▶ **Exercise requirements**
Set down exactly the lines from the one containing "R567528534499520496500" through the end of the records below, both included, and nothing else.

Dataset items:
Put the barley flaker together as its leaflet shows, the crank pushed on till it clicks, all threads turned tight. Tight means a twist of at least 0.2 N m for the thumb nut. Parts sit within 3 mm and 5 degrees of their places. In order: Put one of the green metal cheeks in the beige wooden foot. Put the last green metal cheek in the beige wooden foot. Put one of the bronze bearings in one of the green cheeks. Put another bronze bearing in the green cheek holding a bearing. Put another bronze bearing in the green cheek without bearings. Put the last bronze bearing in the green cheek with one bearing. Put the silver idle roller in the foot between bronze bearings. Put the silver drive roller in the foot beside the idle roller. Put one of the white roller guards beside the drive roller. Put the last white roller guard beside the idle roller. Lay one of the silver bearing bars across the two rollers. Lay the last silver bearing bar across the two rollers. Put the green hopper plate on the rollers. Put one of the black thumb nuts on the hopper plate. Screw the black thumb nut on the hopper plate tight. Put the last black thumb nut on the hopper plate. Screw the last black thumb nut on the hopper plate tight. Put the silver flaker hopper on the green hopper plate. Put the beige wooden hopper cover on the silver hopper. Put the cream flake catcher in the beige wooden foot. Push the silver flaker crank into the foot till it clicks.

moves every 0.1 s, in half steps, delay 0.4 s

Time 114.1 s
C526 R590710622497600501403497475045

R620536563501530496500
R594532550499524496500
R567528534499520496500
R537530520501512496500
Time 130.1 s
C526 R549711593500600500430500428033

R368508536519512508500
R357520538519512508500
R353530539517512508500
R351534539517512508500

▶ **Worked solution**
R567528534499520496500
R537530520501512496500
Time 130.1 s
C526 R549711593500600500430500428033

R368508536519512508500
R357520538519512508500
R353530539517512508500
R351534539517512508500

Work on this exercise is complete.